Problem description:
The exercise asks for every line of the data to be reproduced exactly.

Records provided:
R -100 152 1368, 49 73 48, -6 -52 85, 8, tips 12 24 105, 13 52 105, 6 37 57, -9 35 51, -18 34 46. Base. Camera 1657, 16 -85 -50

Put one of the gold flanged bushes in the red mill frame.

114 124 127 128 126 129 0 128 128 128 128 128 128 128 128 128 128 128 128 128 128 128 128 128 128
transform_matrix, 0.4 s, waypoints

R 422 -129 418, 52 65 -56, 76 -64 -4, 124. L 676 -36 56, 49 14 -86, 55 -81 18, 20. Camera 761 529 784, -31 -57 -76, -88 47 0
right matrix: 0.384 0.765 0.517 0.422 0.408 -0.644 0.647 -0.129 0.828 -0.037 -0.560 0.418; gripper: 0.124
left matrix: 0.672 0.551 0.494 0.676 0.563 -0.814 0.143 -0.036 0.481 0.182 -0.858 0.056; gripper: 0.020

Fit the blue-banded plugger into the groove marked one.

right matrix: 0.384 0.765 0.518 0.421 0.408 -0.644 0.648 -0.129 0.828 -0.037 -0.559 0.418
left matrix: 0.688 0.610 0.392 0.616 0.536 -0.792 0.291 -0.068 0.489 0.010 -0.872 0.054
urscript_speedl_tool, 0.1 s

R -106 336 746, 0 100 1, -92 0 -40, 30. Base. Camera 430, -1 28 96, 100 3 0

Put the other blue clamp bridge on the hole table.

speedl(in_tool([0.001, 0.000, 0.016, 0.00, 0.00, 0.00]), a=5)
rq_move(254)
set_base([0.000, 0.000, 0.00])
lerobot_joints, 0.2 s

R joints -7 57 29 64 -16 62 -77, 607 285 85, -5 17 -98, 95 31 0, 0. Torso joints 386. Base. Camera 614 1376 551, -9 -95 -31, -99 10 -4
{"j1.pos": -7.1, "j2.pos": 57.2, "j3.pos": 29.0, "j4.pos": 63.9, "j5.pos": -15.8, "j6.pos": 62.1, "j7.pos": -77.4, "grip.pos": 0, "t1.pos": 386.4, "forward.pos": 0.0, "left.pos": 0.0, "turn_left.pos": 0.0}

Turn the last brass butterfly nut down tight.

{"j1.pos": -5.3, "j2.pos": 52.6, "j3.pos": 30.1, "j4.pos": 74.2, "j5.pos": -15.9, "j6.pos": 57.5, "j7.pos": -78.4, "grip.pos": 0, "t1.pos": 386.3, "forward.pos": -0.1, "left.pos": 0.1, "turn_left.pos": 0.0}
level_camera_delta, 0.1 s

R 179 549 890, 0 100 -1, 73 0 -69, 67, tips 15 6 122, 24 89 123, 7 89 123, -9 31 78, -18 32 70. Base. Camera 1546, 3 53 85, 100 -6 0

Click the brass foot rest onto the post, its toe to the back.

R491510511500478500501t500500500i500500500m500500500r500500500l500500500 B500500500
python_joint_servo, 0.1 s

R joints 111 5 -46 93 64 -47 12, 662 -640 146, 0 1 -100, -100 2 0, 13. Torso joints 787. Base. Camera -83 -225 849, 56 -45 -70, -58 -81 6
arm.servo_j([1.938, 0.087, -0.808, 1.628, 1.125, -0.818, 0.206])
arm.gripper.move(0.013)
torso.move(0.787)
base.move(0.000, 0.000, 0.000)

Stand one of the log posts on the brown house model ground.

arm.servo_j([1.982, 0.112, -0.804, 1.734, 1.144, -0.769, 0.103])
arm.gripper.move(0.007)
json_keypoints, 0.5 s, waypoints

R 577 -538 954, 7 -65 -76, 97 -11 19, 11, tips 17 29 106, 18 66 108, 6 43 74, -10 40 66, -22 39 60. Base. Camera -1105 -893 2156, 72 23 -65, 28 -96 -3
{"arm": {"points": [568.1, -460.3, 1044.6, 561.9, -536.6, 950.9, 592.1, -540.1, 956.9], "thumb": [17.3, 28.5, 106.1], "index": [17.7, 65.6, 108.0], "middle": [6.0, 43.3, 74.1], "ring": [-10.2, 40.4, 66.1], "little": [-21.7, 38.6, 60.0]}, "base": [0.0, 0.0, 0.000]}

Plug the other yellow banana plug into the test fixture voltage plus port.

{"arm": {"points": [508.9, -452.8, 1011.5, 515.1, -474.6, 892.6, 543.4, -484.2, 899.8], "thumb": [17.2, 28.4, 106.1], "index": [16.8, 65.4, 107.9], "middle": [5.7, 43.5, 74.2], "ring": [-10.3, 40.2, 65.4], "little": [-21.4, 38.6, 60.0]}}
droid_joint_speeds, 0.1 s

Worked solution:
R -100 152 1368, 49 73 48, -6 -52 85, 8, tips 12 24 105, 13 52 105, 6 37 57, -9 35 51, -18 34 46. Base. Camera 1657, 16 -85 -50

Put one of the gold flanged bushes in the red mill frame.

114 124 127 128 126 129 0 128 128 128 128 128 128 128 128 128 128 128 128 128 128 128 128 128 128
transform_matrix, 0.4 s, waypoints

R 422 -129 418, 52 65 -56, 76 -64 -4, 124. L 676 -36 56, 49 14 -86, 55 -81 18, 20. Camera 761 529 784, -31 -57 -76, -88 47 0
right matrix: 0.384 0.765 0.517 0.422 0.408 -0.644 0.647 -0.129 0.828 -0.037 -0.560 0.418; gripper: 0.124
left matrix: 0.672 0.551 0.494 0.676 0.563 -0.814 0.143 -0.036 0.481 0.182 -0.858 0.056; gripper: 0.020

Fit the blue-banded plugger into the groove marked one.

right matrix: 0.384 0.765 0.518 0.421 0.408 -0.644 0.648 -0.129 0.828 -0.037 -0.559 0.418
left matrix: 0.688 0.610 0.392 0.616 0.536 -0.792 0.291 -0.068 0.489 0.010 -0.872 0.054
urscript_speedl_tool, 0.1 s

R -106 336 746, 0 100 1, -92 0 -40, 30. Base. Camera 430, -1 28 96, 100 3 0

Put the other blue clamp bridge on the hole table.

speedl(in_tool([0.001, 0.000, 0.016, 0.00, 0.00, 0.00]), a=5)
rq_move(254)
set_base([0.000, 0.000, 0.00])
lerobot_joints, 0.2 s

R joints -7 57 29 64 -16 62 -77, 607 285 85, -5 17 -98, 95 31 0, 0. Torso joints 386. Base. Camera 614 1376 551, -9 -95 -31, -99 10 -4
{"j1.pos": -7.1, "j2.pos": 57.2, "j3.pos": 29.0, "j4.pos": 63.9, "j5.pos": -15.8, "j6.pos": 62.1, "j7.pos": -77.4, "grip.pos": 0, "t1.pos": 386.4, "forward.pos": 0.0, "left.pos": 0.0, "turn_left.pos": 0.0}

Turn the last brass butterfly nut down tight.

{"j1.pos": -5.3, "j2.pos": 52.6, "j3.pos": 30.1, "j4.pos": 74.2, "j5.pos": -15.9, "j6.pos": 57.5, "j7.pos": -78.4, "grip.pos": 0, "t1.pos": 386.3, "forward.pos": -0.1, "left.pos": 0.1, "turn_left.pos": 0.0}
level_camera_delta, 0.1 s

R 179 549 890, 0 100 -1, 73 0 -69, 67, tips 15 6 122, 24 89 123, 7 89 123, -9 31 78, -18 32 70. Base. Camera 1546, 3 53 85, 100 -6 0

Click the brass foot rest onto the post, its toe to the back.

R491510511500478500501t500500500i500500500m500500500r500500500l500500500 B500500500
python_joint_servo, 0.1 s

R joints 111 5 -46 93 64 -47 12, 662 -640 146, 0 1 -100, -100 2 0, 13. Torso joints 787. Base. Camera -83 -225 849, 56 -45 -70, -58 -81 6
arm.servo_j([1.938, 0.087, -0.808, 1.628, 1.125, -0.818, 0.206])
arm.gripper.move(0.013)
torso.move(0.787)
base.move(0.000, 0.000, 0.000)

Stand one of the log posts on the brown house model ground.

arm.servo_j([1.982, 0.112, -0.804, 1.734, 1.144, -0.769, 0.103])
arm.gripper.move(0.007)
json_keypoints, 0.5 s, waypoints

R 577 -538 954, 7 -65 -76, 97 -11 19, 11, tips 17 29 106, 18 66 108, 6 43 74, -10 40 66, -22 39 60. Base. Camera -1105 -893 2156, 72 23 -65, 28 -96 -3
{"arm": {"points": [568.1, -460.3, 1044.6, 561.9, -536.6, 950.9, 592.1, -540.1, 956.9], "thumb": [17.3, 28.5, 106.1], "index": [17.7, 65.6, 108.0], "middle": [6.0, 43.3, 74.1], "ring": [-10.2, 40.4, 66.1], "little": [-21.7, 38.6, 60.0]}, "base": [0.0, 0.0, 0.000]}

Plug the other yellow banana plug into the test fixture voltage plus port.

{"arm": {"points": [508.9, -452.8, 1011.5, 515.1, -474.6, 892.6, 543.4, -484.2, 899.8], "thumb": [17.2, 28.4, 106.1], "index": [16.8, 65.4, 107.9], "middle": [5.7, 43.5, 74.2], "ring": [-10.3, 40.2, 65.4], "little": [-21.4, 38.6, 60.0]}}
droid_joint_speeds, 0.1 s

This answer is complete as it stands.